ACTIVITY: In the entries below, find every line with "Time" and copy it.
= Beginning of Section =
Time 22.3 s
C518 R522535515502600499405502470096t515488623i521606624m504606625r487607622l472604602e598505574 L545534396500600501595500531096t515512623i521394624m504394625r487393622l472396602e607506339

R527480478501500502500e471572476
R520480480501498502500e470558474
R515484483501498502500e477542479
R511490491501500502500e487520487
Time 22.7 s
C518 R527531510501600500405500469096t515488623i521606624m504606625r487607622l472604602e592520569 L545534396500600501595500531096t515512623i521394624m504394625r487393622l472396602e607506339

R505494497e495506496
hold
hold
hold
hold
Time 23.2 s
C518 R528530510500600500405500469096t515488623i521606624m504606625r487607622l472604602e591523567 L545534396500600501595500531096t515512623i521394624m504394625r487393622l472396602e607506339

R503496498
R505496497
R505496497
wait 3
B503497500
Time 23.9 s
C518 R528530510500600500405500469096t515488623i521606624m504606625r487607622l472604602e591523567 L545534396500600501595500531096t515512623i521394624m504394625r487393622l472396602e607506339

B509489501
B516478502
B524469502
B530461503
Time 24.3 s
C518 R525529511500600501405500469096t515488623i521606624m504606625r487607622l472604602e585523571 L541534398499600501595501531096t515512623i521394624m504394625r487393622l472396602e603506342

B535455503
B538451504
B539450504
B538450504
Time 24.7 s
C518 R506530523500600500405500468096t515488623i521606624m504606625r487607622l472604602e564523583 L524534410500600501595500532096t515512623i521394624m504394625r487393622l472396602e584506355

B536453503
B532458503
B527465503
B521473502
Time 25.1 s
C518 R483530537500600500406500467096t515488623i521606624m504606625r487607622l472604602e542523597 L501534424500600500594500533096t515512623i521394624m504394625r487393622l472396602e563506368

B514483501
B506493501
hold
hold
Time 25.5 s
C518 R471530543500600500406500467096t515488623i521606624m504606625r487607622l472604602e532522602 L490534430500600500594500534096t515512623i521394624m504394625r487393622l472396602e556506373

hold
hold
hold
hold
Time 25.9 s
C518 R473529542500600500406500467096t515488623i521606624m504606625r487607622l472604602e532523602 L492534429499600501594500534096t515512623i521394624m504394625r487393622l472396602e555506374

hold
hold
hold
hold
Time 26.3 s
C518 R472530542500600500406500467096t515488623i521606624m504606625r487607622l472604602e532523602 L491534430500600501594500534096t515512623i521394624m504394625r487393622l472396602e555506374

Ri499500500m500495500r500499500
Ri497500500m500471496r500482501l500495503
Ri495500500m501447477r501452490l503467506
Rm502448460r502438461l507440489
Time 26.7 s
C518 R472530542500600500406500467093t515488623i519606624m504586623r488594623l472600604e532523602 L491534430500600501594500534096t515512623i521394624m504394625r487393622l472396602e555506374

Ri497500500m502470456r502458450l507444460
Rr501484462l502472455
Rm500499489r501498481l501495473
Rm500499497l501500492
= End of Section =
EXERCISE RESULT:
Time 22.3 s
Time 22.7 s
Time 23.2 s
Time 23.9 s
Time 24.3 s
Time 24.7 s
Time 25.1 s
Time 25.5 s
Time 25.9 s
Time 26.3 s
Time 26.7 s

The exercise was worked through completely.